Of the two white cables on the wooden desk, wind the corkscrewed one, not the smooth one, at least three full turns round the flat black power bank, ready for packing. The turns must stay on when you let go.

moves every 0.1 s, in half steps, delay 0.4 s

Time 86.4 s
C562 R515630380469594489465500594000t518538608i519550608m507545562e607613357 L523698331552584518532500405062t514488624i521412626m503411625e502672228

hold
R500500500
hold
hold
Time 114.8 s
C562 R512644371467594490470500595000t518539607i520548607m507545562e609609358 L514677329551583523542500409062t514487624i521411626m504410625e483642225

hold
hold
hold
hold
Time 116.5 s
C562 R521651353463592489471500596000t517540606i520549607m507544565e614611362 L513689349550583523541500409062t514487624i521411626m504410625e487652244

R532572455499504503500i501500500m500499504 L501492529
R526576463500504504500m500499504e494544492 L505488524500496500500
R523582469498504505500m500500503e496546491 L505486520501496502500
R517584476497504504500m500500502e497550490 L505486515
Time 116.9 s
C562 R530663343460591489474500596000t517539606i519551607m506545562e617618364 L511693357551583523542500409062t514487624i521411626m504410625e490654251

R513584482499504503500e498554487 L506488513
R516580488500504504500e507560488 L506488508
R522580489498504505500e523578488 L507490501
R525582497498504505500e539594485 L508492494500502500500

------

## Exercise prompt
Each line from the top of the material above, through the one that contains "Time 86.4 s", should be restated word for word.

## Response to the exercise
Of the two white cables on the wooden desk, wind the corkscrewed one, not the smooth one, at least three full turns round the flat black power bank, ready for packing. The turns must stay on when you let go.

moves every 0.1 s, in half steps, delay 0.4 s

Time 86.4 s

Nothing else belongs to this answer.